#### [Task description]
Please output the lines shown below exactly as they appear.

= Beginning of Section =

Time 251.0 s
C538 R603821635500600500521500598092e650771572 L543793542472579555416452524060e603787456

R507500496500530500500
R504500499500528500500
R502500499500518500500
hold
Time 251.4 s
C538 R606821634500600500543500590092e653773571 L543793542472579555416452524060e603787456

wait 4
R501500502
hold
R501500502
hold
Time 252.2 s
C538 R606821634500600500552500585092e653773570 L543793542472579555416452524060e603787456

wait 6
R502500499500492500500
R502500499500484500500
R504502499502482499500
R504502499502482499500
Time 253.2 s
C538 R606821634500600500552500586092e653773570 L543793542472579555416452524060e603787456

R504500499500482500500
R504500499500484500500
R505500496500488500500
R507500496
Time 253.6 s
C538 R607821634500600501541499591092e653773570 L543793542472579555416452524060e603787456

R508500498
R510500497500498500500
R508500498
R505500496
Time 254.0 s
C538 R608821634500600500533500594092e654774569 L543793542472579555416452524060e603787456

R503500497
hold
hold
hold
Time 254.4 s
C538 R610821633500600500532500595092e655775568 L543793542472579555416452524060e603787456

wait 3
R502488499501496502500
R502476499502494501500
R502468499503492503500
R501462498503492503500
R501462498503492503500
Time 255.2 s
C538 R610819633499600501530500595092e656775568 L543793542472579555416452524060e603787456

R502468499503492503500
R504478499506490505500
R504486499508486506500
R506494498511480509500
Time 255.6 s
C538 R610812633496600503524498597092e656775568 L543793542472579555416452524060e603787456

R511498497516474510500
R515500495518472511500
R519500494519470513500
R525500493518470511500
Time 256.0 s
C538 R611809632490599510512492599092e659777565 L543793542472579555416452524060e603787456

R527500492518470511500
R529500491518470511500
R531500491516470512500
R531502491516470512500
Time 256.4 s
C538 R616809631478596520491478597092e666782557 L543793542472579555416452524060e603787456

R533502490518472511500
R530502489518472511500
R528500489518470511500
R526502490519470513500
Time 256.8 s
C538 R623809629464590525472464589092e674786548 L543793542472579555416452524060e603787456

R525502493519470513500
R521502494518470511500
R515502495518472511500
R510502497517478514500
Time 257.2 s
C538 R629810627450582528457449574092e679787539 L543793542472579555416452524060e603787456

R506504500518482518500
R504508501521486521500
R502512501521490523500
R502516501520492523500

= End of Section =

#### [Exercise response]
Time 251.0 s
C538 R603821635500600500521500598092e650771572 L543793542472579555416452524060e603787456

R507500496500530500500
R504500499500528500500
R502500499500518500500
hold
Time 251.4 s
C538 R606821634500600500543500590092e653773571 L543793542472579555416452524060e603787456

wait 4
R501500502
hold
R501500502
hold
Time 252.2 s
C538 R606821634500600500552500585092e653773570 L543793542472579555416452524060e603787456

wait 6
R502500499500492500500
R502500499500484500500
R504502499502482499500
R504502499502482499500
Time 253.2 s
C538 R606821634500600500552500586092e653773570 L543793542472579555416452524060e603787456

R504500499500482500500
R504500499500484500500
R505500496500488500500
R507500496
Time 253.6 s
C538 R607821634500600501541499591092e653773570 L543793542472579555416452524060e603787456

R508500498
R510500497500498500500
R508500498
R505500496
Time 254.0 s
C538 R608821634500600500533500594092e654774569 L543793542472579555416452524060e603787456

R503500497
hold
hold
hold
Time 254.4 s
C538 R610821633500600500532500595092e655775568 L543793542472579555416452524060e603787456

wait 3
R502488499501496502500
R502476499502494501500
R502468499503492503500
R501462498503492503500
R501462498503492503500
Time 255.2 s
C538 R610819633499600501530500595092e656775568 L543793542472579555416452524060e603787456

R502468499503492503500
R504478499506490505500
R504486499508486506500
R506494498511480509500
Time 255.6 s
C538 R610812633496600503524498597092e656775568 L543793542472579555416452524060e603787456

R511498497516474510500
R515500495518472511500
R519500494519470513500
R525500493518470511500
Time 256.0 s
C538 R611809632490599510512492599092e659777565 L543793542472579555416452524060e603787456

R527500492518470511500
R529500491518470511500
R531500491516470512500
R531502491516470512500
Time 256.4 s
C538 R616809631478596520491478597092e666782557 L543793542472579555416452524060e603787456

R533502490518472511500
R530502489518472511500
R528500489518470511500
R526502490519470513500
Time 256.8 s
C538 R623809629464590525472464589092e674786548 L543793542472579555416452524060e603787456

R525502493519470513500
R521502494518470511500
R515502495518472511500
R510502497517478514500
Time 257.2 s
C538 R629810627450582528457449574092e679787539 L543793542472579555416452524060e603787456

R506504500518482518500
R504508501521486521500
R502512501521490523500
R502516501520492523500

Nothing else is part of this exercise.